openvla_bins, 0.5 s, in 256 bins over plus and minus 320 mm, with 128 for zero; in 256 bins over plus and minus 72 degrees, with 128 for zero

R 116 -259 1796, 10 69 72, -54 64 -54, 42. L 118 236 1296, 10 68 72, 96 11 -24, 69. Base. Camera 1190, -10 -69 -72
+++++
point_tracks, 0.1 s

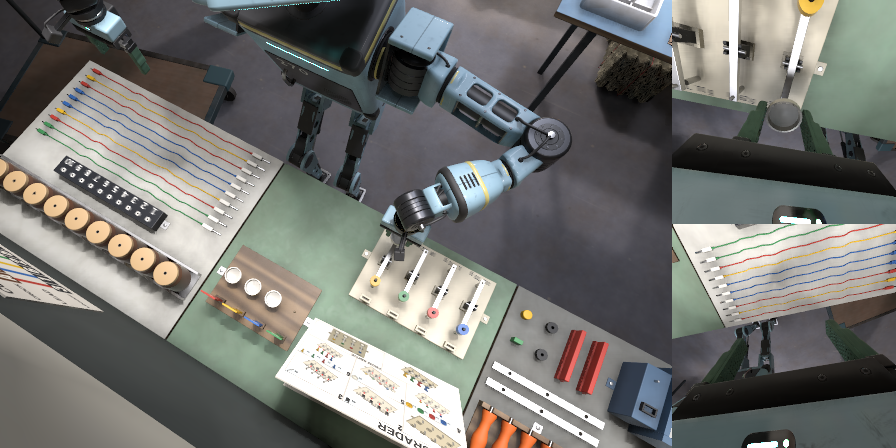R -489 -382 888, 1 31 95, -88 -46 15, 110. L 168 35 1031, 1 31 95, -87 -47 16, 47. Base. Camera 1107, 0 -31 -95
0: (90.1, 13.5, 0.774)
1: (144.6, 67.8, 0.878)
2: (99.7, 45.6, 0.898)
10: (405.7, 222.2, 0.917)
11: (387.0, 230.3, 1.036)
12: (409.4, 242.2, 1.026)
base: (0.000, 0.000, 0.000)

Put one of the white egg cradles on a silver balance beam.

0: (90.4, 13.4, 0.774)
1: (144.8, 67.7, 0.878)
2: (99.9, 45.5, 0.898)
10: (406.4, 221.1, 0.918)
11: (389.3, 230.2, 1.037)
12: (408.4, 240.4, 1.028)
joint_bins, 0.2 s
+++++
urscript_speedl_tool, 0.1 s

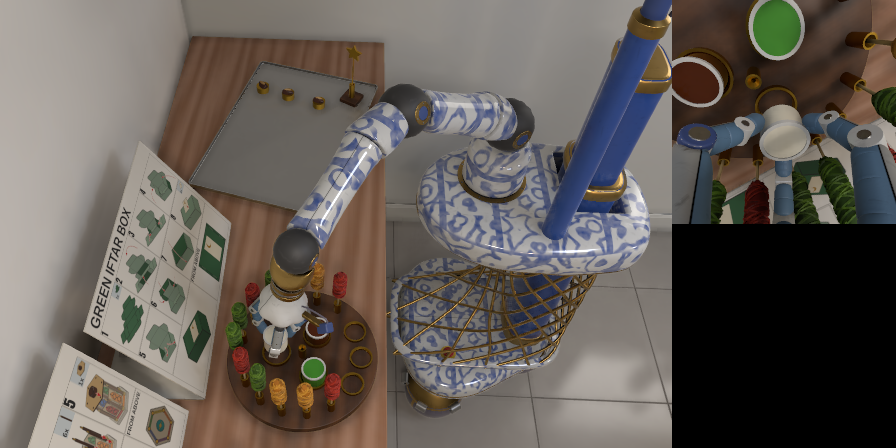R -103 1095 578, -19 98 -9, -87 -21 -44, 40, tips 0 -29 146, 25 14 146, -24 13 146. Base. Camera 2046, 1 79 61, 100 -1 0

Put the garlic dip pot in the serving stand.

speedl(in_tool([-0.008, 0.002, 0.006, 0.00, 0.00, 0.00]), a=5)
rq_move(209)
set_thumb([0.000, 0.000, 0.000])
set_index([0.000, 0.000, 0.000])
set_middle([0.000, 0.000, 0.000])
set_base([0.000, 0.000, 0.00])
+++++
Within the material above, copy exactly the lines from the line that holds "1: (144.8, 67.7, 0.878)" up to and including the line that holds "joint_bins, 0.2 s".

1: (144.8, 67.7, 0.878)
2: (99.9, 45.5, 0.898)
10: (406.4, 221.1, 0.918)
11: (389.3, 230.2, 1.037)
12: (408.4, 240.4, 1.028)
joint_bins, 0.2 s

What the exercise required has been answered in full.